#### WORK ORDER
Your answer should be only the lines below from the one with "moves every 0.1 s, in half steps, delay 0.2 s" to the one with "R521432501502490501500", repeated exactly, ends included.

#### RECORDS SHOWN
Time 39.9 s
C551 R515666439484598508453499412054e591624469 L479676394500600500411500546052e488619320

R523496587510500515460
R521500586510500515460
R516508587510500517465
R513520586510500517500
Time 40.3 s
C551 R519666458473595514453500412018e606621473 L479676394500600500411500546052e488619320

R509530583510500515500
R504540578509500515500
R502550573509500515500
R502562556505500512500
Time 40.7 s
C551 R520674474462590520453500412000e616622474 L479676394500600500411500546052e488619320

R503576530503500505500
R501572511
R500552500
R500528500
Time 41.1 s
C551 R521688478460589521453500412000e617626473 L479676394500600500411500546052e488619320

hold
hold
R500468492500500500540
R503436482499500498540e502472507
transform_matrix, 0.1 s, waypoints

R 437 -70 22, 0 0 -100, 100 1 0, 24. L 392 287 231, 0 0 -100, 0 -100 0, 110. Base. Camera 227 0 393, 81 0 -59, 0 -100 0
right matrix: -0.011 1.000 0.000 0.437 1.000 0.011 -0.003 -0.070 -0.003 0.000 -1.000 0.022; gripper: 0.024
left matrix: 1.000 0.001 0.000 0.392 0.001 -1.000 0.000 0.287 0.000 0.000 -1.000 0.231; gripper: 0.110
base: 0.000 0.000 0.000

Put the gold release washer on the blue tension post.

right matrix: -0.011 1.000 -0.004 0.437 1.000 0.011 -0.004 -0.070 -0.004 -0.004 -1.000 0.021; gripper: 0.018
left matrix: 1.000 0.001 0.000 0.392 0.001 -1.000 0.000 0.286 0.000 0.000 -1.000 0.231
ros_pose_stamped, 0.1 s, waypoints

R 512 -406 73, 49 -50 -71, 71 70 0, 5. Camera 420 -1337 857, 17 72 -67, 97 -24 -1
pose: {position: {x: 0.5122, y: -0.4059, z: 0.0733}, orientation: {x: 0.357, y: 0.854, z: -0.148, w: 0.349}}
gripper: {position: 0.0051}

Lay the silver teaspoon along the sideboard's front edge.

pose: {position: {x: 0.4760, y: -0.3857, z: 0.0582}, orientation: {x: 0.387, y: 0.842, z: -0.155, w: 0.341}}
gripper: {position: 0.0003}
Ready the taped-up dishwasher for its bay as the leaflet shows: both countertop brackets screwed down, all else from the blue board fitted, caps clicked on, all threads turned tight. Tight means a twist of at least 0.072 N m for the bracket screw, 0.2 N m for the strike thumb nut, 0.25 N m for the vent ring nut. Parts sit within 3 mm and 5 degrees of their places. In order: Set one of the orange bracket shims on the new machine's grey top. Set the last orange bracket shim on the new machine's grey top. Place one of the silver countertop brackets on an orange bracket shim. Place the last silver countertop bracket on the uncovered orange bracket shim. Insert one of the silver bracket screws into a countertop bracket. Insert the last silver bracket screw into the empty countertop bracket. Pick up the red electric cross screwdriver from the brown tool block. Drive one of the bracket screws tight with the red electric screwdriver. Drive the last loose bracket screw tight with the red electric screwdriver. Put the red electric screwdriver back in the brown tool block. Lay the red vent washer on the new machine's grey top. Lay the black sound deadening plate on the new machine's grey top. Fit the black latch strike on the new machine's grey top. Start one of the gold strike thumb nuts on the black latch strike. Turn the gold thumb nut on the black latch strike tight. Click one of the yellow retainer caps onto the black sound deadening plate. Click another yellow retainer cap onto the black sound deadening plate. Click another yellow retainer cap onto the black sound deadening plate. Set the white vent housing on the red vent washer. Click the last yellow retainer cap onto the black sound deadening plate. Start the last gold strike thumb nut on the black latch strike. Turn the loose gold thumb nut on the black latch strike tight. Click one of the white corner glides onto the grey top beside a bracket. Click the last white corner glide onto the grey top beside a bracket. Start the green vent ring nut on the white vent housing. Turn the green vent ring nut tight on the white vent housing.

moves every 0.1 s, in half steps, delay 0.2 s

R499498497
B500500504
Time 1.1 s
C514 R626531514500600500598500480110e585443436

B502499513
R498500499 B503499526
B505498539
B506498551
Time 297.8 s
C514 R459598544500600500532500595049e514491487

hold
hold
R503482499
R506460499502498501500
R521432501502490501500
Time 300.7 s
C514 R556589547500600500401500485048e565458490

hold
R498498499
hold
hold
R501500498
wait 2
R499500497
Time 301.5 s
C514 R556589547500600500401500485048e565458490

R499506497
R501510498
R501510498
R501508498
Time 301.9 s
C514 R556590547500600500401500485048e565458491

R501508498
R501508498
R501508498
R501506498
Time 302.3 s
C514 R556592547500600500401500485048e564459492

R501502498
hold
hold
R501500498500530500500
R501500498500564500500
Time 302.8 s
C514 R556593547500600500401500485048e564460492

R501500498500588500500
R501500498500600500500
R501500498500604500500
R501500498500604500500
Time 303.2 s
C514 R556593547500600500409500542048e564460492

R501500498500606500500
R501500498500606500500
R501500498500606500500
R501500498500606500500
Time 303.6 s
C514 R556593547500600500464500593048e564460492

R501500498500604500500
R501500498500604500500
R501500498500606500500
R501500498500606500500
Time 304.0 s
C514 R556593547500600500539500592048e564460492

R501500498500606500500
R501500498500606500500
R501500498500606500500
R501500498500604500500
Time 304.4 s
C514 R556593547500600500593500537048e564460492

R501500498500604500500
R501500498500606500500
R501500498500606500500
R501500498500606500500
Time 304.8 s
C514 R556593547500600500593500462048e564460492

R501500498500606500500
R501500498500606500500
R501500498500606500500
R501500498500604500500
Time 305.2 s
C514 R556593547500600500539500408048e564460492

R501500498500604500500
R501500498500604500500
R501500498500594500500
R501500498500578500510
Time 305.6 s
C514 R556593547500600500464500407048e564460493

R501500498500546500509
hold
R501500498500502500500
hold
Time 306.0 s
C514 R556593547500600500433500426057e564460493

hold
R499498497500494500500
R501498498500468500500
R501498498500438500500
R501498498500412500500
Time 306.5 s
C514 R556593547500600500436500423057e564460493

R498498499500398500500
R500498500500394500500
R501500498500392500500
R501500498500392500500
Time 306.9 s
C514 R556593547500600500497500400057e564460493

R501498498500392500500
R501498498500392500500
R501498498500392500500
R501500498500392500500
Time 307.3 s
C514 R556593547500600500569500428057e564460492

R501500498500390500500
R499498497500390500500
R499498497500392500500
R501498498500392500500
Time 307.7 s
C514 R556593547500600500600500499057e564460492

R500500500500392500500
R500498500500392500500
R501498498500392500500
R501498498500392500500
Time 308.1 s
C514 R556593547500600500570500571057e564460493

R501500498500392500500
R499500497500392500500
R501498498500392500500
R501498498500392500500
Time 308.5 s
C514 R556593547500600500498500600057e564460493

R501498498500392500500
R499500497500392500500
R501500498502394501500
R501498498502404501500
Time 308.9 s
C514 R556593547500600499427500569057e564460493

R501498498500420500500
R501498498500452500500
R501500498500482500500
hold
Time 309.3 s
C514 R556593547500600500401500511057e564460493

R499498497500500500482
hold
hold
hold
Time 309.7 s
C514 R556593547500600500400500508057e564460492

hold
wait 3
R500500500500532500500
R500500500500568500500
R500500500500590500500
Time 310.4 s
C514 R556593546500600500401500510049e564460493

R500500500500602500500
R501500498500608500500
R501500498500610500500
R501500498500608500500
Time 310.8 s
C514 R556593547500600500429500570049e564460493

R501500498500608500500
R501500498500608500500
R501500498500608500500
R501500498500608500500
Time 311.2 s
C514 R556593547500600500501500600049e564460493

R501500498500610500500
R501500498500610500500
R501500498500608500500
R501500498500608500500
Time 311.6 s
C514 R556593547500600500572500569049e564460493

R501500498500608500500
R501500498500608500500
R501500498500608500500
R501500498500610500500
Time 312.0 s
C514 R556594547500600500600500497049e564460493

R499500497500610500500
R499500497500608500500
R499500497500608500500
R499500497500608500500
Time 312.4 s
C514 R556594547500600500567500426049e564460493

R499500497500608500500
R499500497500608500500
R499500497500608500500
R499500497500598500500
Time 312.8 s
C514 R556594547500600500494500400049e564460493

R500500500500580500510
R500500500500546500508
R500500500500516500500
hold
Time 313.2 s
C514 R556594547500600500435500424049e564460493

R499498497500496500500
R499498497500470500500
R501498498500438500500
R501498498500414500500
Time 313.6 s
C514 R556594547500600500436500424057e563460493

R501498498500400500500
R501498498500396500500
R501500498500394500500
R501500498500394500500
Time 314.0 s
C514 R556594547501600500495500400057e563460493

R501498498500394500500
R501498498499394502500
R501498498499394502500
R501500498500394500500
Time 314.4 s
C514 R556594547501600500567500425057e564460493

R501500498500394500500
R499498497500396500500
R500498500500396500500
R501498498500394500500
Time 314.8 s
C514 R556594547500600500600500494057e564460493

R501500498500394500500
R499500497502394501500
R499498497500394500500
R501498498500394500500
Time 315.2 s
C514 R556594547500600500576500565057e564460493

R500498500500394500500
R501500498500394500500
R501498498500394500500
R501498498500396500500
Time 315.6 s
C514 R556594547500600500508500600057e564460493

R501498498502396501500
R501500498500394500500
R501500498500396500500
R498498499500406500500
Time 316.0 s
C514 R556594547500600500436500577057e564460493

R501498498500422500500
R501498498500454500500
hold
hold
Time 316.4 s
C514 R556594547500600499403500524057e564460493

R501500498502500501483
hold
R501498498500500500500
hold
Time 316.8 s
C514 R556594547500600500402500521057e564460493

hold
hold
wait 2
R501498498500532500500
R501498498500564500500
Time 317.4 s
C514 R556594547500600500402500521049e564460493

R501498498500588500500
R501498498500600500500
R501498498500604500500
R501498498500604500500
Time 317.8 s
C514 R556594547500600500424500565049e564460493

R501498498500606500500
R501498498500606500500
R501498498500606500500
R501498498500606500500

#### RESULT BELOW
moves every 0.1 s, in half steps, delay 0.2 s

R499498497
B500500504
Time 1.1 s
C514 R626531514500600500598500480110e585443436

B502499513
R498500499 B503499526
B505498539
B506498551
Time 297.8 s
C514 R459598544500600500532500595049e514491487

hold
hold
R503482499
R506460499502498501500
R521432501502490501500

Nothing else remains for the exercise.